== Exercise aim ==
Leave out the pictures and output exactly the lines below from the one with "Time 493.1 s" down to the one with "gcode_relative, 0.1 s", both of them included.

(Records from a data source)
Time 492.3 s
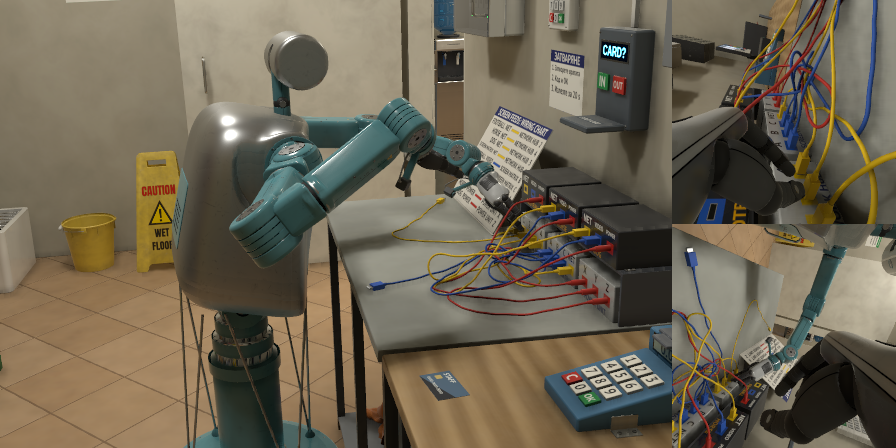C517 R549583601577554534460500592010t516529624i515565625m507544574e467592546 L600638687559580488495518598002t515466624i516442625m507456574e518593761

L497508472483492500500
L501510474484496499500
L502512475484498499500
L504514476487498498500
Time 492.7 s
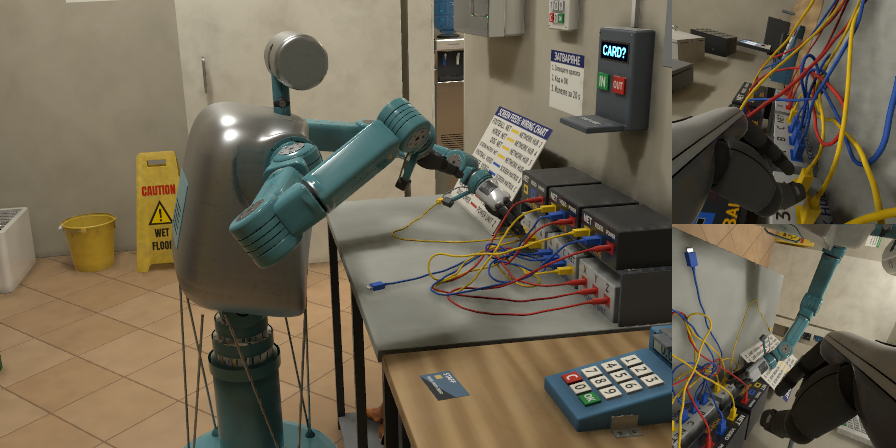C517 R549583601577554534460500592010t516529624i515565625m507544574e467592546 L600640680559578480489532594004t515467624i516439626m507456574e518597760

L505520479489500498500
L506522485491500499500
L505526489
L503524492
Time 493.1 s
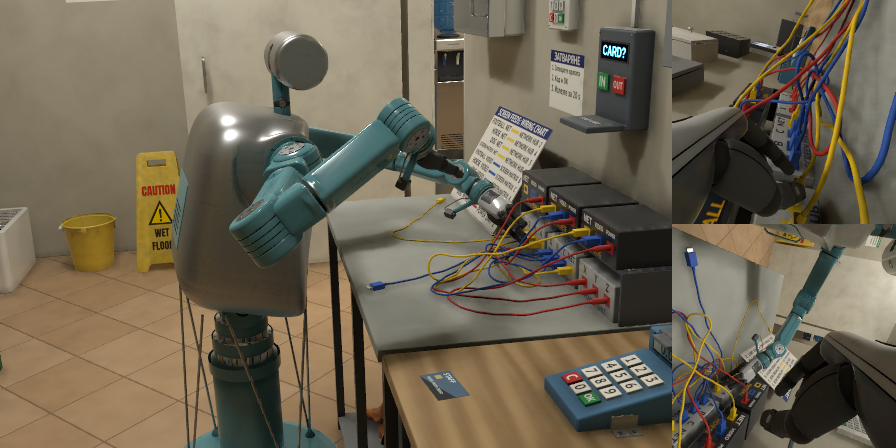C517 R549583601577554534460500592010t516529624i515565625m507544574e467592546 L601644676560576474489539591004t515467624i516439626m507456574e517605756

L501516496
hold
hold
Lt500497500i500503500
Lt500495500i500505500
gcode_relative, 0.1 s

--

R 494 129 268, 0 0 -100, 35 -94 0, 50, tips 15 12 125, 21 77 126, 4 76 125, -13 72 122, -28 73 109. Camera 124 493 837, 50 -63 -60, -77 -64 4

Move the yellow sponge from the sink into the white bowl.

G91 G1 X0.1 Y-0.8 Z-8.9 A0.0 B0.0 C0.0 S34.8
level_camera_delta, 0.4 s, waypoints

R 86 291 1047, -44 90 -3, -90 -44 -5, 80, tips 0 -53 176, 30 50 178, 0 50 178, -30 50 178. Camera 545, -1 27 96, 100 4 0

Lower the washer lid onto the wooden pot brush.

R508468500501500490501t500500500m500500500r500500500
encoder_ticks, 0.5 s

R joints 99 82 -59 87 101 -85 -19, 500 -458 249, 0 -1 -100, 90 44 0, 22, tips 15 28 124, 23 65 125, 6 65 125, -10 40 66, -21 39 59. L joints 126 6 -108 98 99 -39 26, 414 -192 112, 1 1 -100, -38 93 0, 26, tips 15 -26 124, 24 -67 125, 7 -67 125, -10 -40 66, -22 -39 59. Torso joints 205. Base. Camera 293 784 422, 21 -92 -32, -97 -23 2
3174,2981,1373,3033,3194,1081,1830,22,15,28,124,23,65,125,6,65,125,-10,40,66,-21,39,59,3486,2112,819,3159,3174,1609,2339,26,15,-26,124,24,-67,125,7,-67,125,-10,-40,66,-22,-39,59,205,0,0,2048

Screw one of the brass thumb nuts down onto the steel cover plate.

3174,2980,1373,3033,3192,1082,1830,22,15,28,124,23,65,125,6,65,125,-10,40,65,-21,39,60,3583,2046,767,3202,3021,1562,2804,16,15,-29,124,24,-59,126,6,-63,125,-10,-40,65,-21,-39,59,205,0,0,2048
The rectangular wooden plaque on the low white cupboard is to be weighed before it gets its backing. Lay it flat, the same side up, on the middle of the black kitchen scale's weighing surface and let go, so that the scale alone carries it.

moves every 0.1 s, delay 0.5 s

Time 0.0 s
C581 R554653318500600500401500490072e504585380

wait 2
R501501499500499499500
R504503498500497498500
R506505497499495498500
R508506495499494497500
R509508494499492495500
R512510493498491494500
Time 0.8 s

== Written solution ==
Time 493.1 s
C517 R549583601577554534460500592010t516529624i515565625m507544574e467592546 L601644676560576474489539591004t515467624i516439626m507456574e517605756

L501516496
hold
hold
Lt500497500i500503500
Lt500495500i500505500
gcode_relative, 0.1 s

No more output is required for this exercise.